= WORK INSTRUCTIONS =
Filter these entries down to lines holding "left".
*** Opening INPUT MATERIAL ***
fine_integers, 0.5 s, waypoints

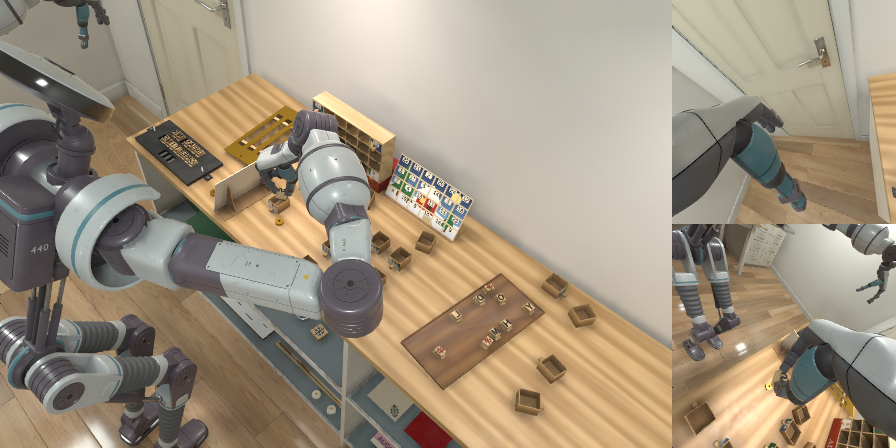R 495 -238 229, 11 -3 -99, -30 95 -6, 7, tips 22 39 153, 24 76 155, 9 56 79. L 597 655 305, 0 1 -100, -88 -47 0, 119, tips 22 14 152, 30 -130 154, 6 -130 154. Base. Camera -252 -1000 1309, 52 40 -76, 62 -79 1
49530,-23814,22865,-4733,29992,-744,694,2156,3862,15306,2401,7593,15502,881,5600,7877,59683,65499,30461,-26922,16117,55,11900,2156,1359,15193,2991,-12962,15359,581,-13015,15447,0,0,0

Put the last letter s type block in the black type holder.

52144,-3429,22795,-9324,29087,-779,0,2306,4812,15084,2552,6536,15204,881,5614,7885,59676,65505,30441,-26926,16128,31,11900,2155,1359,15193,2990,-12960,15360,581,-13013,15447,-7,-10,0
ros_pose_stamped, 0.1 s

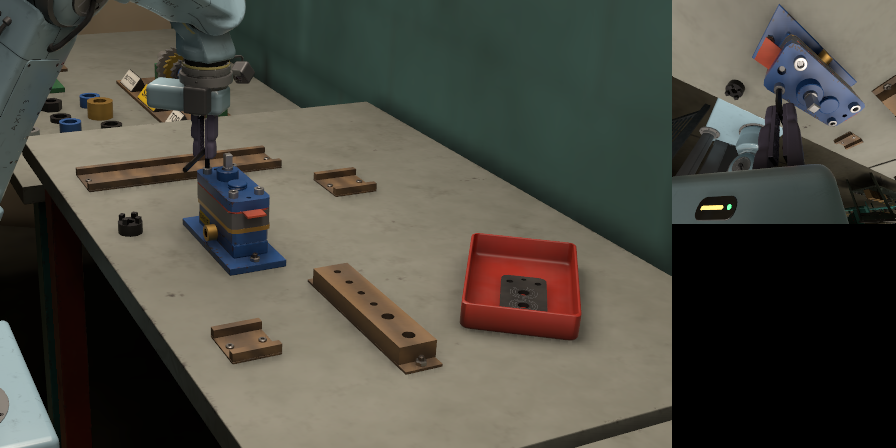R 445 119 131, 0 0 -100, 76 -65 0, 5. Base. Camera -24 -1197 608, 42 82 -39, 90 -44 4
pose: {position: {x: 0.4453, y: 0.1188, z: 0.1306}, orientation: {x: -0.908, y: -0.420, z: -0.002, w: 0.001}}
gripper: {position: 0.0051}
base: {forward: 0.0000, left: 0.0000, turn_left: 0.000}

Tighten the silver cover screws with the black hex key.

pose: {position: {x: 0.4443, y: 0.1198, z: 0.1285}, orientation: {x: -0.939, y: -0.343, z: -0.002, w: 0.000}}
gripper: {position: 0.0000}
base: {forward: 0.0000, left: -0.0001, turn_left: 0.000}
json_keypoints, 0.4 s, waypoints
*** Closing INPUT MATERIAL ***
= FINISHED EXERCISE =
base: {forward: 0.0000, left: 0.0000, turn_left: 0.000}
base: {forward: 0.0000, left: -0.0001, turn_left: 0.000}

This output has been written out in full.